SELECT * FROM invoices WHERE YEAR(created_at) = 2024
You have to create a specialized index for this transformation:
CREATE INDEX year ON invoices ((YEAR(created_at)))
key
The key column tells you which index is used from the possible ones to load the rows - or NULL if none is used. A common thing also listed is automatically generated keys (e.g. <auto_distinct_key>) when MySQL stores a subquery's result in a temporary table and wants to access if fast in further execution steps. And rarely you see multiple keys listed when MySQL decides that one would not be efficient enough (see index_merge access type).
key_len
If you really want to dig deep down into your EXPLAIN output, you can analyze the key_len column: It lists the bytes used from the indexes column definition. For multi-column indexes, you could infer whether all columns in the index had been used to find the rows or the subset of columns used.
ref
Theoretically, the ref column should show the columns or values compared to the indexed columns. But you will most often see const or similar labels there. They are not of any interest to you.
rows
MySQL shares its estimation of rows that will be loaded from the table with the rows column. Remember that this is only an estimate and not the actual value! However, this estimate is also the foundation of MySQL's decision-making process regarding which index to use. With estimates far off the actual value, MySQL may choose the wrong index or even use none.
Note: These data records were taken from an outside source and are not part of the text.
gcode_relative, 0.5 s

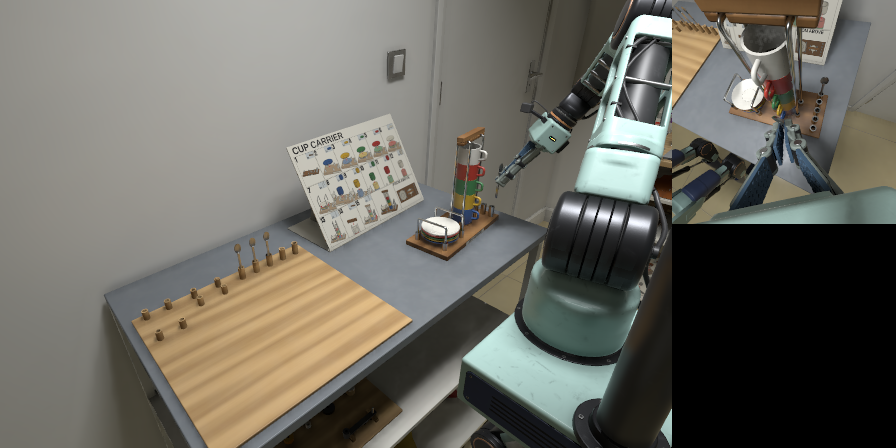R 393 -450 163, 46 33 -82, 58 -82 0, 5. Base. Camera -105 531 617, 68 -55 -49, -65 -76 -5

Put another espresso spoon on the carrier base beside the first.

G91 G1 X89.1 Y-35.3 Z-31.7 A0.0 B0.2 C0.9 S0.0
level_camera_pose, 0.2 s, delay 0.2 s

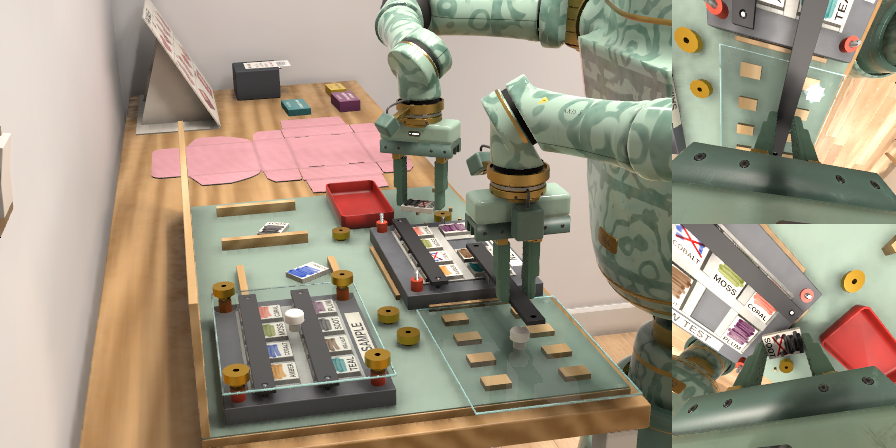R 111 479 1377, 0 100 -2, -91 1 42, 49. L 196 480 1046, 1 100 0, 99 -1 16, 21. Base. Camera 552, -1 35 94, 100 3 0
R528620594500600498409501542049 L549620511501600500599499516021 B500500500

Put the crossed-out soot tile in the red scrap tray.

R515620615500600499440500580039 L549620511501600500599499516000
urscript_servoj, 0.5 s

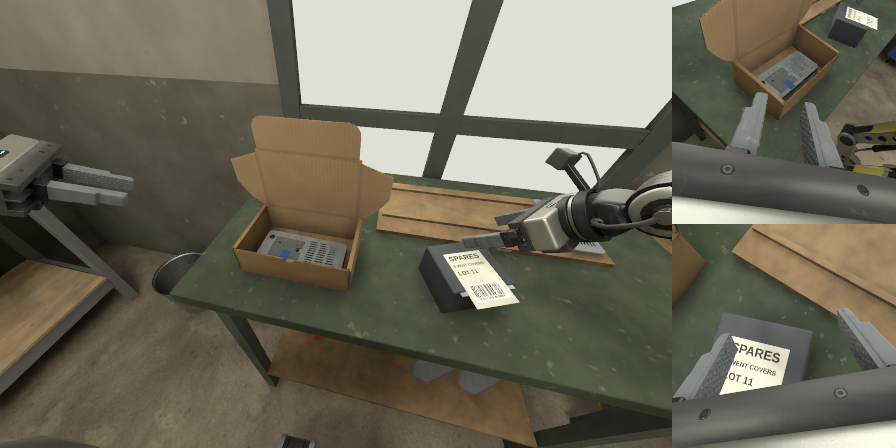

The displayed number is also not the real estimate. Its a per-step estimate: For e.g. a join the number of loaded rows for each iteration of the loop is reported. So, with multiple joins or subqueries, the value may need to be multiplicated many times.
filtered
The filtered column indicates the percentage of rows loaded from table (rows column) left after executing all filter conditions. So 1900 rows remain when 2000 rows have been loaded and the filter value is 95.00. This value should be near the optimum of 100.00. A more fitting index should be created whenever you see a low filter value.
extra
The Extra column has many different values (35+) that export more low-level information about the query processing. But these values will most likely not be of any interest to you as they only tell which internal optimizations have been applied—they are meant for database professionals.